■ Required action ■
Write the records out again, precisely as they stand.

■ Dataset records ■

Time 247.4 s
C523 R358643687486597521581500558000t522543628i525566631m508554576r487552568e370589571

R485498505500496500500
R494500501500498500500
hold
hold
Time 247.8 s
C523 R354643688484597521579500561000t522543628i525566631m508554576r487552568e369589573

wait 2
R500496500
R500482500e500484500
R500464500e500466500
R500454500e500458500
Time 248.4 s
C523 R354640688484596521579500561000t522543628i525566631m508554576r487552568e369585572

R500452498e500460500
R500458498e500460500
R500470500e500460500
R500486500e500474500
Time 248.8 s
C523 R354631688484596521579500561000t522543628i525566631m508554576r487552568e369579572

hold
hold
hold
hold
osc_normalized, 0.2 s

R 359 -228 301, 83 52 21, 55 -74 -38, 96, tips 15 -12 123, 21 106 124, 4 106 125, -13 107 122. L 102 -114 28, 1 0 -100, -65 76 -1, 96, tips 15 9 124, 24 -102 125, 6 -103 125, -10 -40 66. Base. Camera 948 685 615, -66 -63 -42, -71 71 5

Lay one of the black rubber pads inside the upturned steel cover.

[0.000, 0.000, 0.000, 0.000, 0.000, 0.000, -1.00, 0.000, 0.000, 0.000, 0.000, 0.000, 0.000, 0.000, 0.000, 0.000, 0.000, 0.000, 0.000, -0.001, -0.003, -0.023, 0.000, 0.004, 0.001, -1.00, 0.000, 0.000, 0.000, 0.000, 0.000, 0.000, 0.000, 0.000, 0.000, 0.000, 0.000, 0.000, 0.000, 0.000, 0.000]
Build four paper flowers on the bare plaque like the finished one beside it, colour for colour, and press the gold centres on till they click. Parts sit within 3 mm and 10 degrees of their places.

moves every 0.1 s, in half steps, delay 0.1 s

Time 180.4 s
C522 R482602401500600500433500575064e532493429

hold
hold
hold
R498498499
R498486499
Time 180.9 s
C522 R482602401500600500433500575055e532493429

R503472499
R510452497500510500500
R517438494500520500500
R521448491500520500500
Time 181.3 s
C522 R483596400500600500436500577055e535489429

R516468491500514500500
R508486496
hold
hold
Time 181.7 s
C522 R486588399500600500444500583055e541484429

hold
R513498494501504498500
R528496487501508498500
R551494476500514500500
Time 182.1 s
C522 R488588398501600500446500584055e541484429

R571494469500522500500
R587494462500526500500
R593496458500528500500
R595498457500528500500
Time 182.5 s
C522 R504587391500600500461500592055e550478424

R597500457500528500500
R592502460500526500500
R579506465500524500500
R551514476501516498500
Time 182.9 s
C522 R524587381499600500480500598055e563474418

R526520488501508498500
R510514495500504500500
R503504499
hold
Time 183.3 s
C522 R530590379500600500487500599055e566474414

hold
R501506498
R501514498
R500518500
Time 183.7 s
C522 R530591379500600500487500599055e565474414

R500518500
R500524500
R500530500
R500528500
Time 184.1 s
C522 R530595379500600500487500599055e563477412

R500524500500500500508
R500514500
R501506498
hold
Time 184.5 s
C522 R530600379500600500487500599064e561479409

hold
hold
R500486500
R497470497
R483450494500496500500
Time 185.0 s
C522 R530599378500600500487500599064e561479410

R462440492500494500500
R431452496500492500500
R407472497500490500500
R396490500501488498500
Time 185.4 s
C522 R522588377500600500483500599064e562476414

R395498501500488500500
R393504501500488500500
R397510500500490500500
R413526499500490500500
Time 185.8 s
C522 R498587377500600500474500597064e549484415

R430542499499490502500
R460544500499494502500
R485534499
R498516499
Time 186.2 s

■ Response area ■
Time 247.4 s
C523 R358643687486597521581500558000t522543628i525566631m508554576r487552568e370589571

R485498505500496500500
R494500501500498500500
hold
hold
Time 247.8 s
C523 R354643688484597521579500561000t522543628i525566631m508554576r487552568e369589573

wait 2
R500496500
R500482500e500484500
R500464500e500466500
R500454500e500458500
Time 248.4 s
C523 R354640688484596521579500561000t522543628i525566631m508554576r487552568e369585572

R500452498e500460500
R500458498e500460500
R500470500e500460500
R500486500e500474500
Time 248.8 s
C523 R354631688484596521579500561000t522543628i525566631m508554576r487552568e369579572

hold
hold
hold
hold
osc_normalized, 0.2 s

R 359 -228 301, 83 52 21, 55 -74 -38, 96, tips 15 -12 123, 21 106 124, 4 106 125, -13 107 122. L 102 -114 28, 1 0 -100, -65 76 -1, 96, tips 15 9 124, 24 -102 125, 6 -103 125, -10 -40 66. Base. Camera 948 685 615, -66 -63 -42, -71 71 5

Lay one of the black rubber pads inside the upturned steel cover.

[0.000, 0.000, 0.000, 0.000, 0.000, 0.000, -1.00, 0.000, 0.000, 0.000, 0.000, 0.000, 0.000, 0.000, 0.000, 0.000, 0.000, 0.000, 0.000, -0.001, -0.003, -0.023, 0.000, 0.004, 0.001, -1.00, 0.000, 0.000, 0.000, 0.000, 0.000, 0.000, 0.000, 0.000, 0.000, 0.000, 0.000, 0.000, 0.000, 0.000, 0.000]
Build four paper flowers on the bare plaque like the finished one beside it, colour for colour, and press the gold centres on till they click. Parts sit within 3 mm and 10 degrees of their places.

moves every 0.1 s, in half steps, delay 0.1 s

Time 180.4 s
C522 R482602401500600500433500575064e532493429

hold
hold
hold
R498498499
R498486499
Time 180.9 s
C522 R482602401500600500433500575055e532493429

R503472499
R510452497500510500500
R517438494500520500500
R521448491500520500500
Time 181.3 s
C522 R483596400500600500436500577055e535489429

R516468491500514500500
R508486496
hold
hold
Time 181.7 s
C522 R486588399500600500444500583055e541484429

hold
R513498494501504498500
R528496487501508498500
R551494476500514500500
Time 182.1 s
C522 R488588398501600500446500584055e541484429

R571494469500522500500
R587494462500526500500
R593496458500528500500
R595498457500528500500
Time 182.5 s
C522 R504587391500600500461500592055e550478424

R597500457500528500500
R592502460500526500500
R579506465500524500500
R551514476501516498500
Time 182.9 s
C522 R524587381499600500480500598055e563474418

R526520488501508498500
R510514495500504500500
R503504499
hold
Time 183.3 s
C522 R530590379500600500487500599055e566474414

hold
R501506498
R501514498
R500518500
Time 183.7 s
C522 R530591379500600500487500599055e565474414

R500518500
R500524500
R500530500
R500528500
Time 184.1 s
C522 R530595379500600500487500599055e563477412

R500524500500500500508
R500514500
R501506498
hold
Time 184.5 s
C522 R530600379500600500487500599064e561479409

hold
hold
R500486500
R497470497
R483450494500496500500
Time 185.0 s
C522 R530599378500600500487500599064e561479410

R462440492500494500500
R431452496500492500500
R407472497500490500500
R396490500501488498500
Time 185.4 s
C522 R522588377500600500483500599064e562476414

R395498501500488500500
R393504501500488500500
R397510500500490500500
R413526499500490500500
Time 185.8 s
C522 R498587377500600500474500597064e549484415

R430542499499490502500
R460544500499494502500
R485534499
R498516499
Time 186.2 s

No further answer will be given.